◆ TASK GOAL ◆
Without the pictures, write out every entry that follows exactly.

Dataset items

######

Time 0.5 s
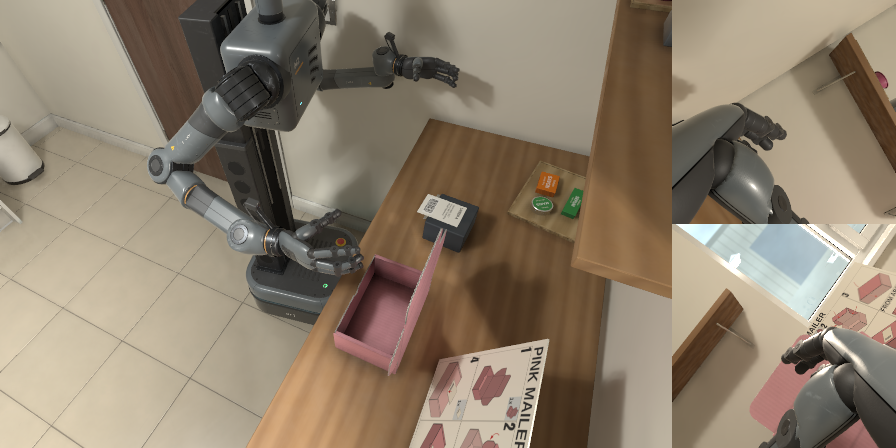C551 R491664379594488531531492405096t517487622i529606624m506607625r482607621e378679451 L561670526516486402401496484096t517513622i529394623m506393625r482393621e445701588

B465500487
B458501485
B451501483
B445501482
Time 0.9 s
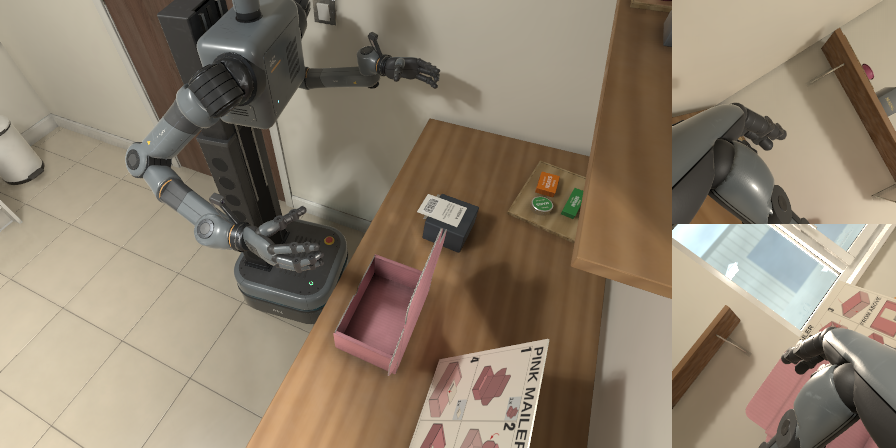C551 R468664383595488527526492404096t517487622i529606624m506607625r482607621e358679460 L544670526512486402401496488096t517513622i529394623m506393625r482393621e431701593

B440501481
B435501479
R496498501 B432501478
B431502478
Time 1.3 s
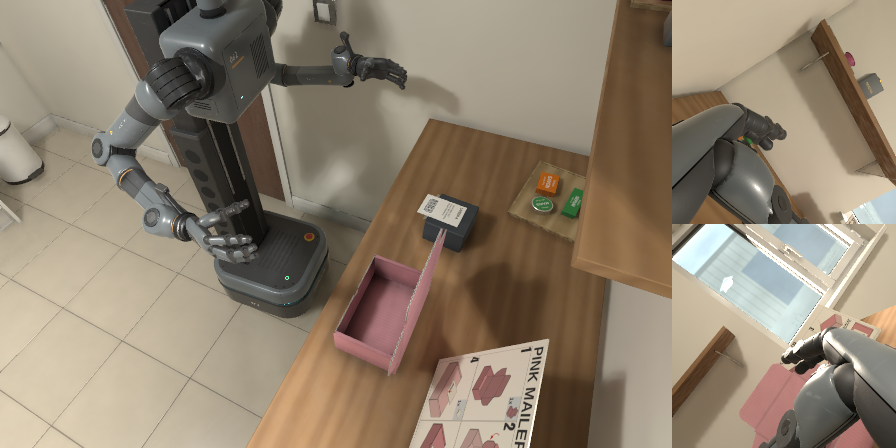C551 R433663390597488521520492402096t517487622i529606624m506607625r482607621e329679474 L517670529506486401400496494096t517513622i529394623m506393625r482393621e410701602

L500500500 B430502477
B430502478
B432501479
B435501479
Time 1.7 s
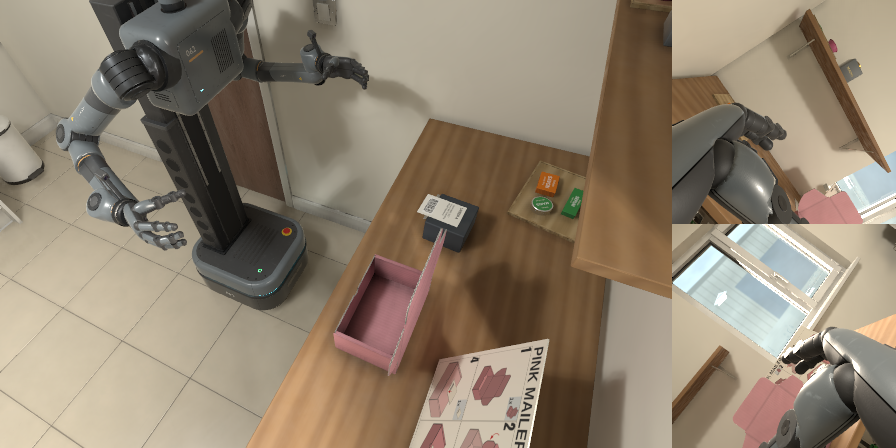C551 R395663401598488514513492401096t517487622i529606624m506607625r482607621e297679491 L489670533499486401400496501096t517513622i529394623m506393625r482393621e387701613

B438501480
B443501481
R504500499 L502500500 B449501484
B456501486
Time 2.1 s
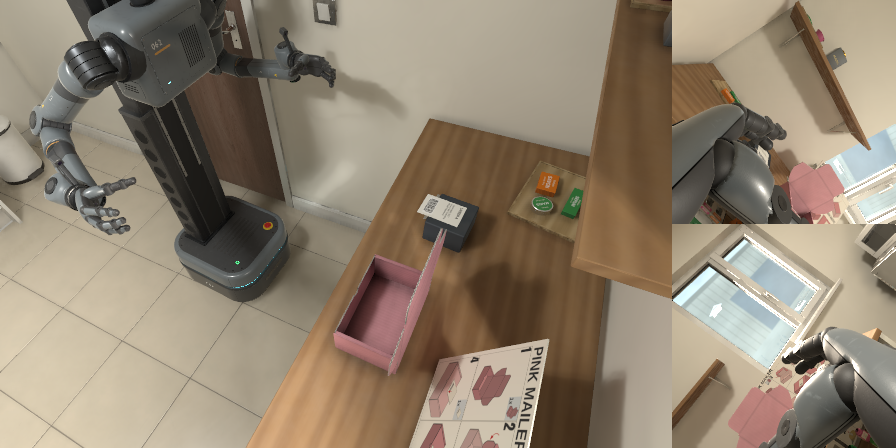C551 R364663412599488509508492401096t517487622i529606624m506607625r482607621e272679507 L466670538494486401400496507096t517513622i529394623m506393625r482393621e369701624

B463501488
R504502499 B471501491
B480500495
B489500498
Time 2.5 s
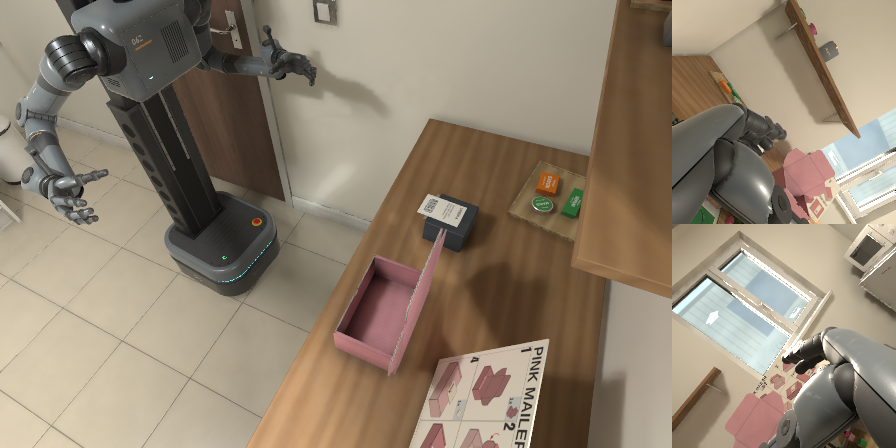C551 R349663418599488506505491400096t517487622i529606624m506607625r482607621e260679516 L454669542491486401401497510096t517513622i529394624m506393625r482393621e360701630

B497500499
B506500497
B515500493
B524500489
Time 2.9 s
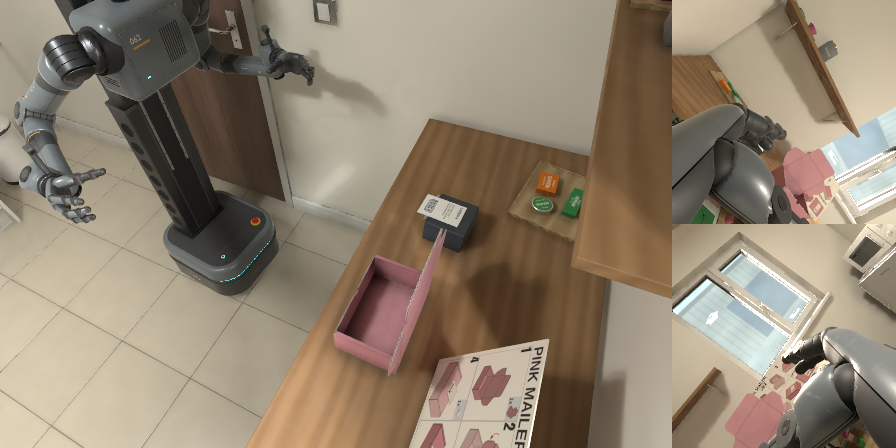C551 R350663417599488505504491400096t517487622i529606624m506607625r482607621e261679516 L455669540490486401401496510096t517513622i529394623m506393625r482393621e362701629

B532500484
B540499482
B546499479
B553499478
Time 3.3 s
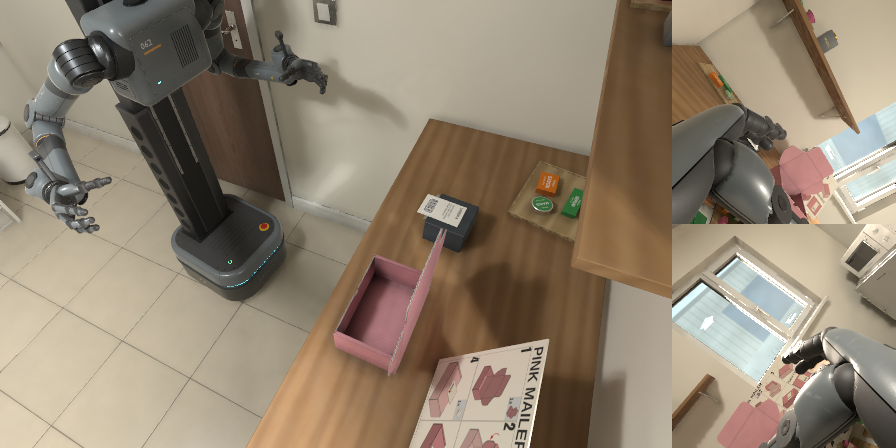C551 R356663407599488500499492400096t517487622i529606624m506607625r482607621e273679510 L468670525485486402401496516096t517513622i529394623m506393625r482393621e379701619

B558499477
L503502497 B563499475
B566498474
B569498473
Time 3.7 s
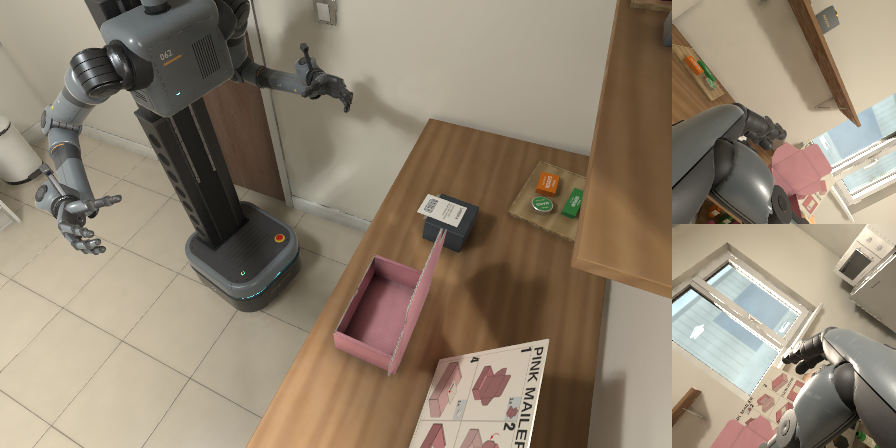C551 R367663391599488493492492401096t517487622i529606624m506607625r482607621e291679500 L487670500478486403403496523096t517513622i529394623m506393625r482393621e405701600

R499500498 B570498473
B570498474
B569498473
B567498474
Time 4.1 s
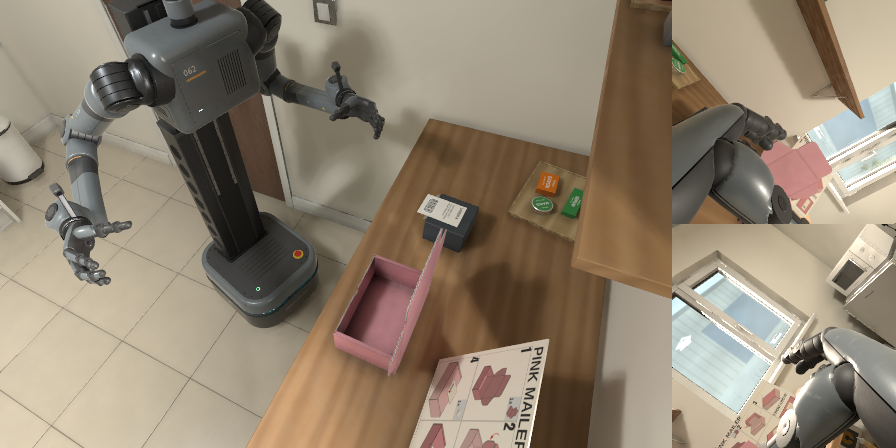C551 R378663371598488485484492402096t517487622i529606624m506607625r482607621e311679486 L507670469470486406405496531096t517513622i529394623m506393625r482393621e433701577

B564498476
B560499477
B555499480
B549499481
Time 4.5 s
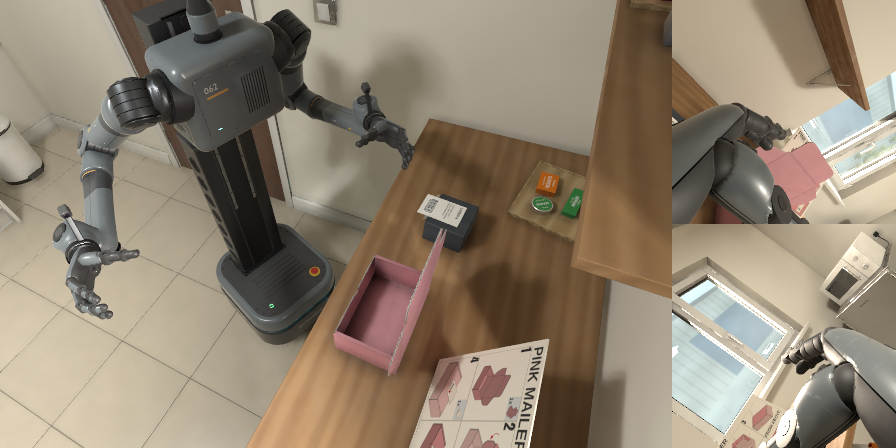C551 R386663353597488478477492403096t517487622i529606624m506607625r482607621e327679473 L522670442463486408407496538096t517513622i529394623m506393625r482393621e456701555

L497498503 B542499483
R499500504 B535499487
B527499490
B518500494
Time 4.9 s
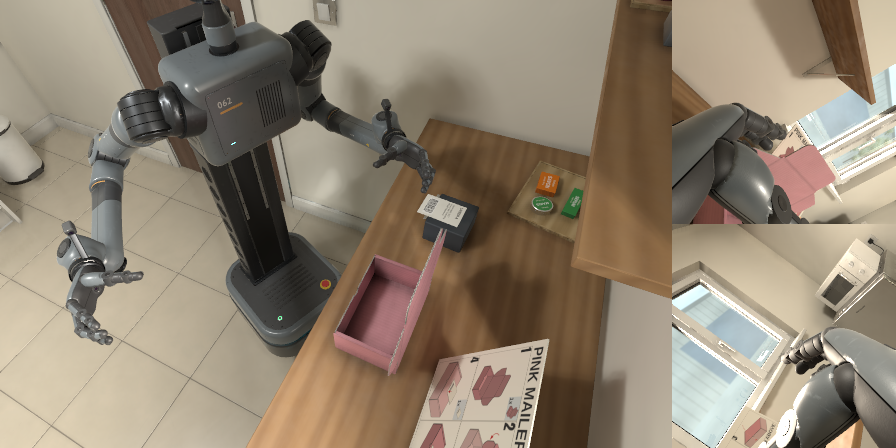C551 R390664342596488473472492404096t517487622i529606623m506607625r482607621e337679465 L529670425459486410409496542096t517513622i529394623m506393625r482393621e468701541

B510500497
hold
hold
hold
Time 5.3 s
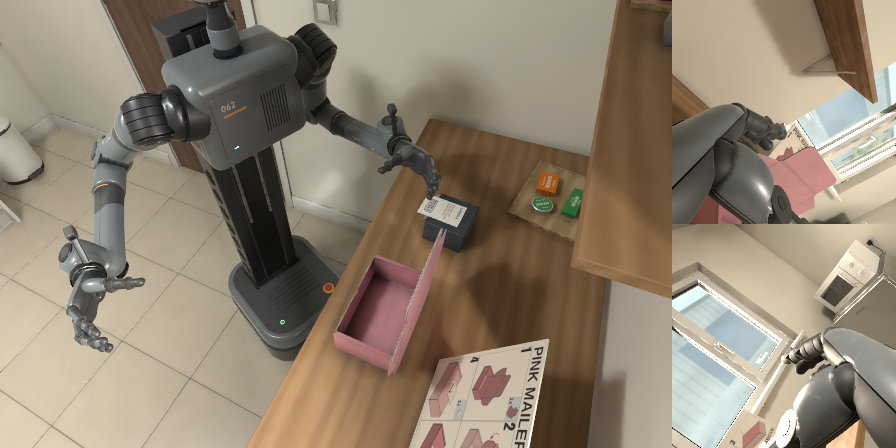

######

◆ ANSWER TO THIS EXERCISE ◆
Time 0.5 s
C551 R491664379594488531531492405096t517487622i529606624m506607625r482607621e378679451 L561670526516486402401496484096t517513622i529394623m506393625r482393621e445701588

B465500487
B458501485
B451501483
B445501482
Time 0.9 s
C551 R468664383595488527526492404096t517487622i529606624m506607625r482607621e358679460 L544670526512486402401496488096t517513622i529394623m506393625r482393621e431701593

B440501481
B435501479
R496498501 B432501478
B431502478
Time 1.3 s
C551 R433663390597488521520492402096t517487622i529606624m506607625r482607621e329679474 L517670529506486401400496494096t517513622i529394623m506393625r482393621e410701602

L500500500 B430502477
B430502478
B432501479
B435501479
Time 1.7 s
C551 R395663401598488514513492401096t517487622i529606624m506607625r482607621e297679491 L489670533499486401400496501096t517513622i529394623m506393625r482393621e387701613

B438501480
B443501481
R504500499 L502500500 B449501484
B456501486
Time 2.1 s
C551 R364663412599488509508492401096t517487622i529606624m506607625r482607621e272679507 L466670538494486401400496507096t517513622i529394623m506393625r482393621e369701624

B463501488
R504502499 B471501491
B480500495
B489500498
Time 2.5 s
C551 R349663418599488506505491400096t517487622i529606624m506607625r482607621e260679516 L454669542491486401401497510096t517513622i529394624m506393625r482393621e360701630

B497500499
B506500497
B515500493
B524500489
Time 2.9 s
C551 R350663417599488505504491400096t517487622i529606624m506607625r482607621e261679516 L455669540490486401401496510096t517513622i529394623m506393625r482393621e362701629

B532500484
B540499482
B546499479
B553499478
Time 3.3 s
C551 R356663407599488500499492400096t517487622i529606624m506607625r482607621e273679510 L468670525485486402401496516096t517513622i529394623m506393625r482393621e379701619

B558499477
L503502497 B563499475
B566498474
B569498473
Time 3.7 s
C551 R367663391599488493492492401096t517487622i529606624m506607625r482607621e291679500 L487670500478486403403496523096t517513622i529394623m506393625r482393621e405701600

R499500498 B570498473
B570498474
B569498473
B567498474
Time 4.1 s
C551 R378663371598488485484492402096t517487622i529606624m506607625r482607621e311679486 L507670469470486406405496531096t517513622i529394623m506393625r482393621e433701577

B564498476
B560499477
B555499480
B549499481
Time 4.5 s
C551 R386663353597488478477492403096t517487622i529606624m506607625r482607621e327679473 L522670442463486408407496538096t517513622i529394623m506393625r482393621e456701555

L497498503 B542499483
R499500504 B535499487
B527499490
B518500494
Time 4.9 s
C551 R390664342596488473472492404096t517487622i529606623m506607625r482607621e337679465 L529670425459486410409496542096t517513622i529394623m506393625r482393621e468701541

B510500497
hold
hold
hold
Time 5.3 s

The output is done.